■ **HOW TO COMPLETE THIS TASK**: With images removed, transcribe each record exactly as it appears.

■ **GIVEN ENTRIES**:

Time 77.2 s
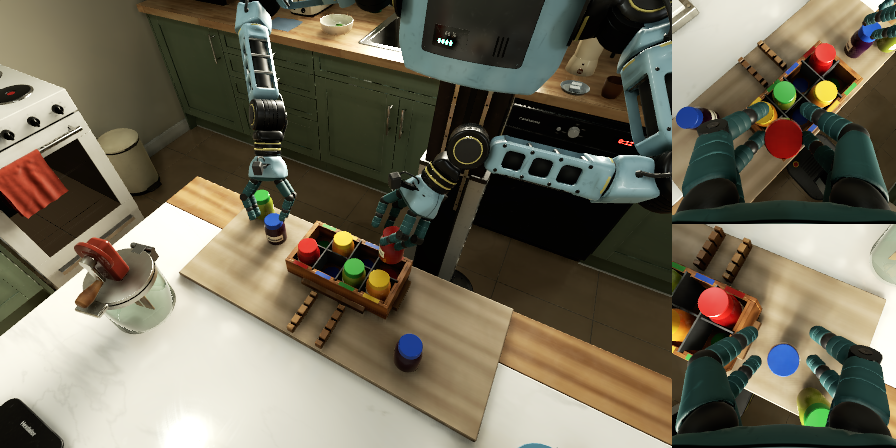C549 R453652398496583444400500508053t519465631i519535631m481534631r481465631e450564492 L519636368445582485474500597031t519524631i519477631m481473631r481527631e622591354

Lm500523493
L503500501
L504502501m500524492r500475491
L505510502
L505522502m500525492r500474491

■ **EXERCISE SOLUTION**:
Time 77.2 s
C549 R453652398496583444400500508053t519465631i519535631m481534631r481465631e450564492 L519636368445582485474500597031t519524631i519477631m481473631r481527631e622591354

Lm500523493
L503500501
L504502501m500524492r500475491
L505510502
L505522502m500525492r500474491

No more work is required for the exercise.